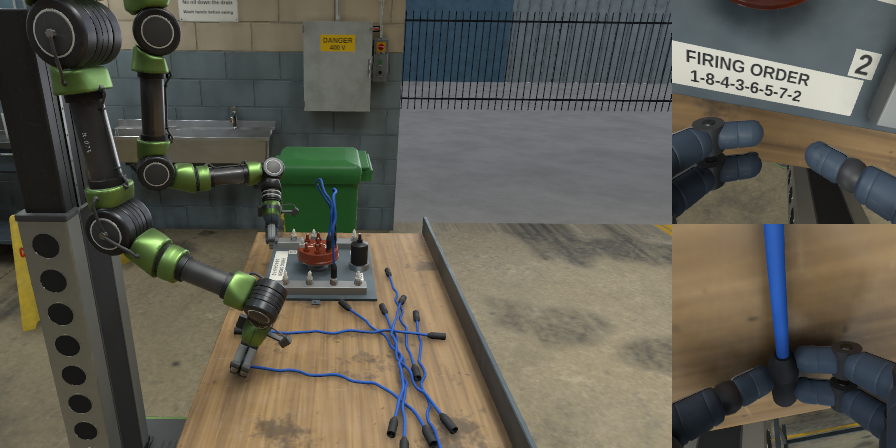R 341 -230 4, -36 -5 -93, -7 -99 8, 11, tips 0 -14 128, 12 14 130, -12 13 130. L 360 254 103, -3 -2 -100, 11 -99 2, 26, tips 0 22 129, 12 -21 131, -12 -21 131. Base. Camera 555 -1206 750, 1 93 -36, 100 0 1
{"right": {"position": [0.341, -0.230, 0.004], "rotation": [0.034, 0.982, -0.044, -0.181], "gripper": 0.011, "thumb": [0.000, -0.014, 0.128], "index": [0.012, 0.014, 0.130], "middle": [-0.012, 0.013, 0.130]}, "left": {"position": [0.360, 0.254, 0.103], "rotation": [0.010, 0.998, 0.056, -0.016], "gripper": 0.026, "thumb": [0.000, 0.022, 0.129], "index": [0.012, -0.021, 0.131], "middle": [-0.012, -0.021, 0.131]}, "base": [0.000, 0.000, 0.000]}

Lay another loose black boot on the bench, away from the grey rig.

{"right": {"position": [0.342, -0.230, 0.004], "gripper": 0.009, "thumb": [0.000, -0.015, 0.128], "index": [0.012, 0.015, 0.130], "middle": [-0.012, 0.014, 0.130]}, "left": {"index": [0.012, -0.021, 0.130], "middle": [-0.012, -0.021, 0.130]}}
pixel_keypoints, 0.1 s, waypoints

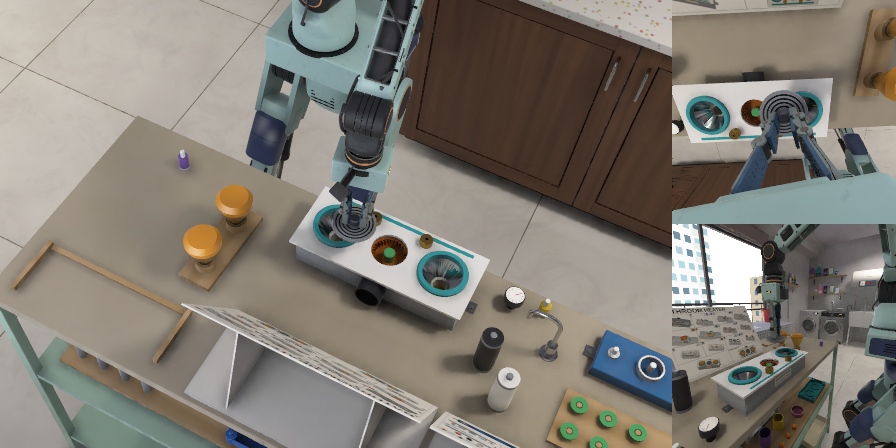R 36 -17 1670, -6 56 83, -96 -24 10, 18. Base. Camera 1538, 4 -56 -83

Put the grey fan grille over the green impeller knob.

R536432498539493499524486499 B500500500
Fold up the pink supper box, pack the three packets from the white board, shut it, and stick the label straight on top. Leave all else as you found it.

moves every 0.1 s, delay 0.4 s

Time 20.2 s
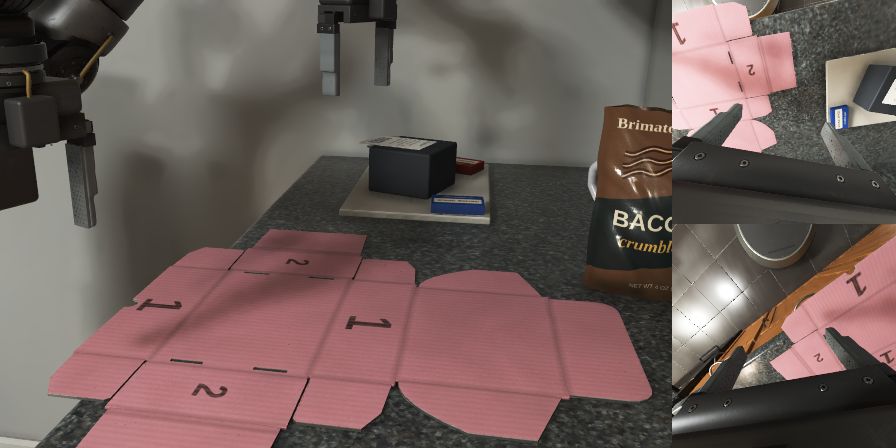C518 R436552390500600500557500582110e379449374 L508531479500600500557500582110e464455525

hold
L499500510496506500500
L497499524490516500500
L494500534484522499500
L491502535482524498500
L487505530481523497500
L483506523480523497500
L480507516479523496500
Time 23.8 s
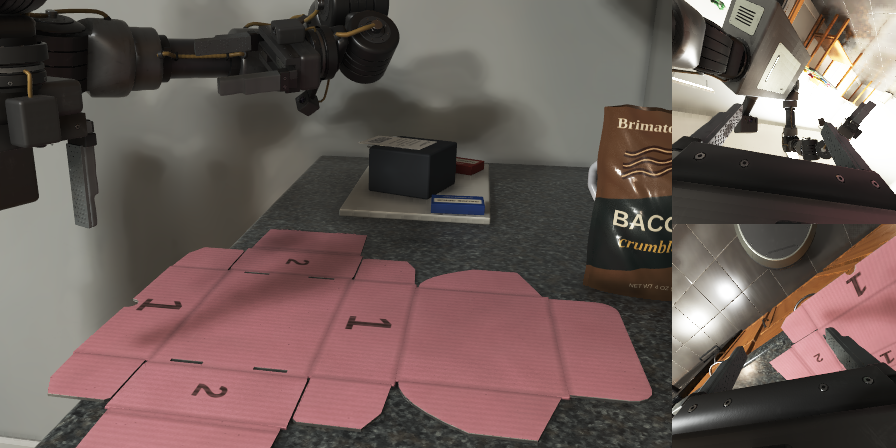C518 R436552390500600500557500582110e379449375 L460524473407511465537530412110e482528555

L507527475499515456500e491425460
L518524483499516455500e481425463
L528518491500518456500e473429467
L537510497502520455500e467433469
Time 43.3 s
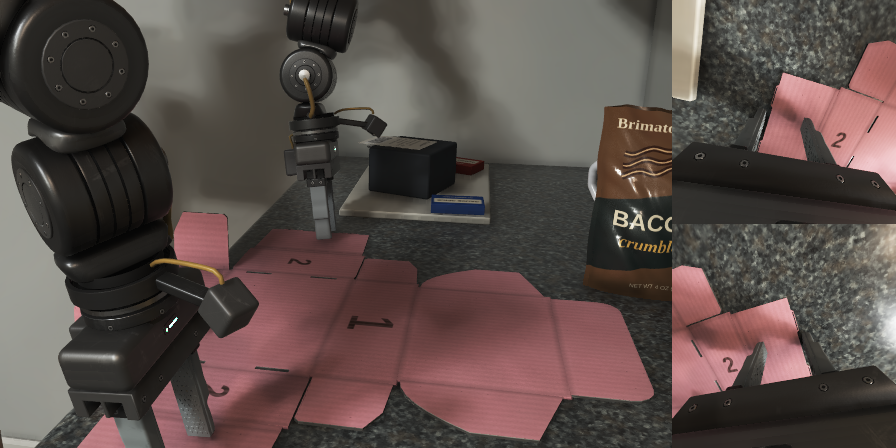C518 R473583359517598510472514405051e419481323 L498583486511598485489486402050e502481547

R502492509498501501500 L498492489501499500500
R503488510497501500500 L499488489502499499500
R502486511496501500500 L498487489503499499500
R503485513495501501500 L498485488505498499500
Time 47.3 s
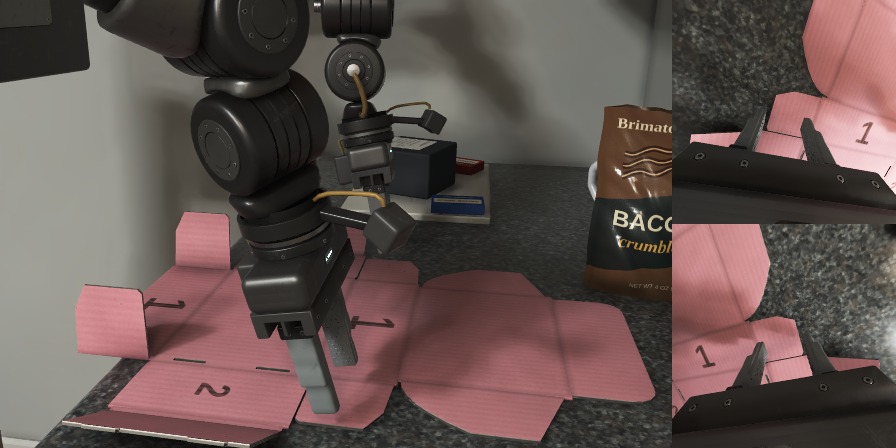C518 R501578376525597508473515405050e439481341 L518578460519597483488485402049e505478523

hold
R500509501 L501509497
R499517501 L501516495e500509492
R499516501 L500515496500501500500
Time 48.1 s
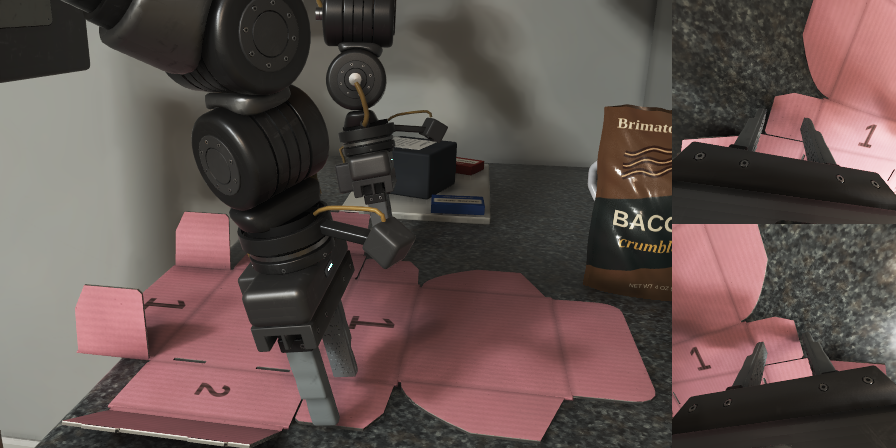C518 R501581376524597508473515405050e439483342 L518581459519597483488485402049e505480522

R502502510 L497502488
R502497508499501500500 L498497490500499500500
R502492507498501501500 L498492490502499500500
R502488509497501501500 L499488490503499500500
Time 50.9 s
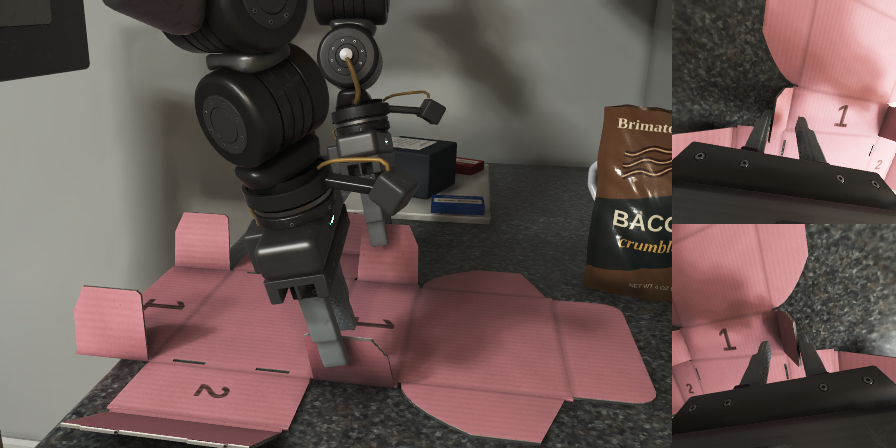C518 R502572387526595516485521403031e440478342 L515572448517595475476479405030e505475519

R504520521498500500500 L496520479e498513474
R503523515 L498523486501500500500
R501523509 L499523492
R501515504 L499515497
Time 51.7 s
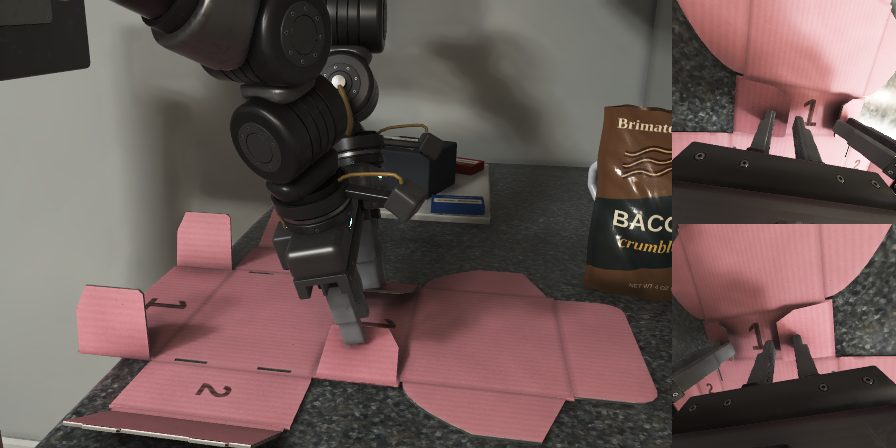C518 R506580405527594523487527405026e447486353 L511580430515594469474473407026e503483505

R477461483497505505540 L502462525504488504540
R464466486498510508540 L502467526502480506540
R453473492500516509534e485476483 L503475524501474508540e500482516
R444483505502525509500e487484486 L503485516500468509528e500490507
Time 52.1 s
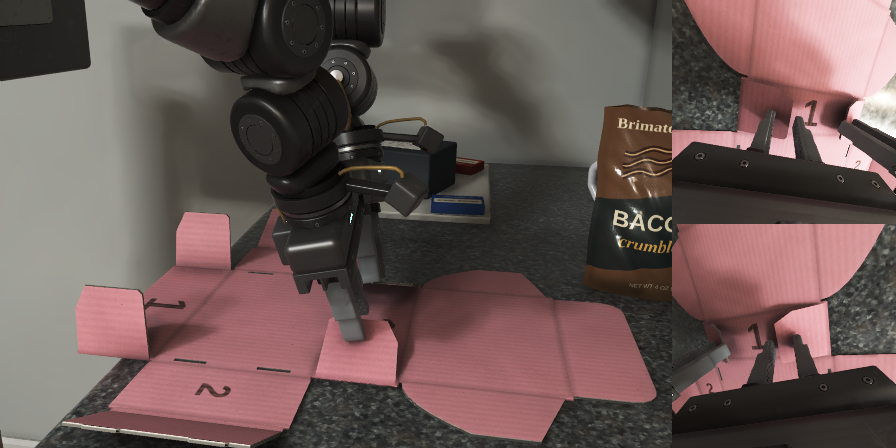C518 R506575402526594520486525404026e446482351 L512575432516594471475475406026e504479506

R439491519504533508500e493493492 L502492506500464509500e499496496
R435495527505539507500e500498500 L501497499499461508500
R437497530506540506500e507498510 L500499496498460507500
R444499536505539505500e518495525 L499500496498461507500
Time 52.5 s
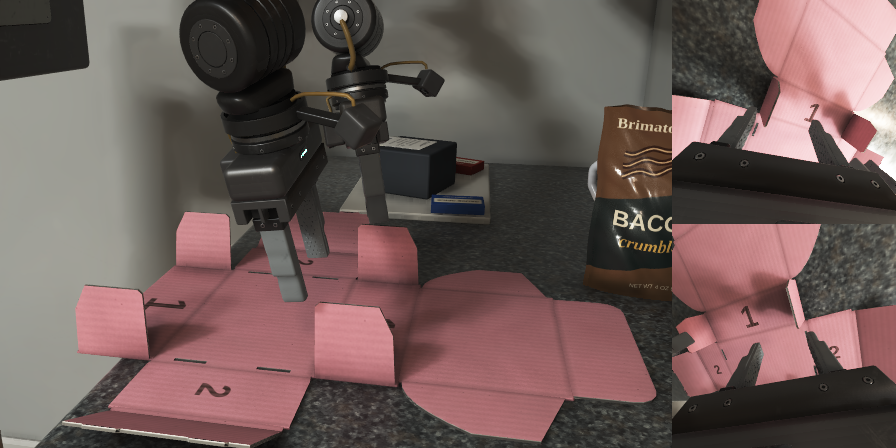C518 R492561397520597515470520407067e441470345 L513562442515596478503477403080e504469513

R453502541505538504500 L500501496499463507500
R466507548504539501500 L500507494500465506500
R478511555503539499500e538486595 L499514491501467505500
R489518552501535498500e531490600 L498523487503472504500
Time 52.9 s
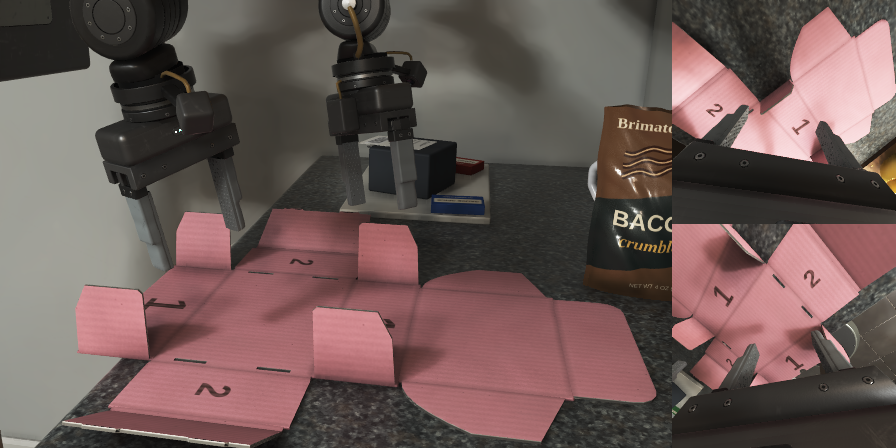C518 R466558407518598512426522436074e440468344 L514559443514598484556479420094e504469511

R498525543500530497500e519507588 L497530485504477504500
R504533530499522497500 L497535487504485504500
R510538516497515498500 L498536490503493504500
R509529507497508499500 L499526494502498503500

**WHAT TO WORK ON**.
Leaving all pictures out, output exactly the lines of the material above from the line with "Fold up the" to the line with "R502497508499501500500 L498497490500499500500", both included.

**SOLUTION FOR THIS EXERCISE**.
Fold up the pink supper box, pack the three packets from the white board, shut it, and stick the label straight on top. Leave all else as you found it.

moves every 0.1 s, delay 0.4 s

Time 20.2 s
C518 R436552390500600500557500582110e379449374 L508531479500600500557500582110e464455525

hold
L499500510496506500500
L497499524490516500500
L494500534484522499500
L491502535482524498500
L487505530481523497500
L483506523480523497500
L480507516479523496500
Time 23.8 s
C518 R436552390500600500557500582110e379449375 L460524473407511465537530412110e482528555

L507527475499515456500e491425460
L518524483499516455500e481425463
L528518491500518456500e473429467
L537510497502520455500e467433469
Time 43.3 s
C518 R473583359517598510472514405051e419481323 L498583486511598485489486402050e502481547

R502492509498501501500 L498492489501499500500
R503488510497501500500 L499488489502499499500
R502486511496501500500 L498487489503499499500
R503485513495501501500 L498485488505498499500
Time 47.3 s
C518 R501578376525597508473515405050e439481341 L518578460519597483488485402049e505478523

hold
R500509501 L501509497
R499517501 L501516495e500509492
R499516501 L500515496500501500500
Time 48.1 s
C518 R501581376524597508473515405050e439483342 L518581459519597483488485402049e505480522

R502502510 L497502488
R502497508499501500500 L498497490500499500500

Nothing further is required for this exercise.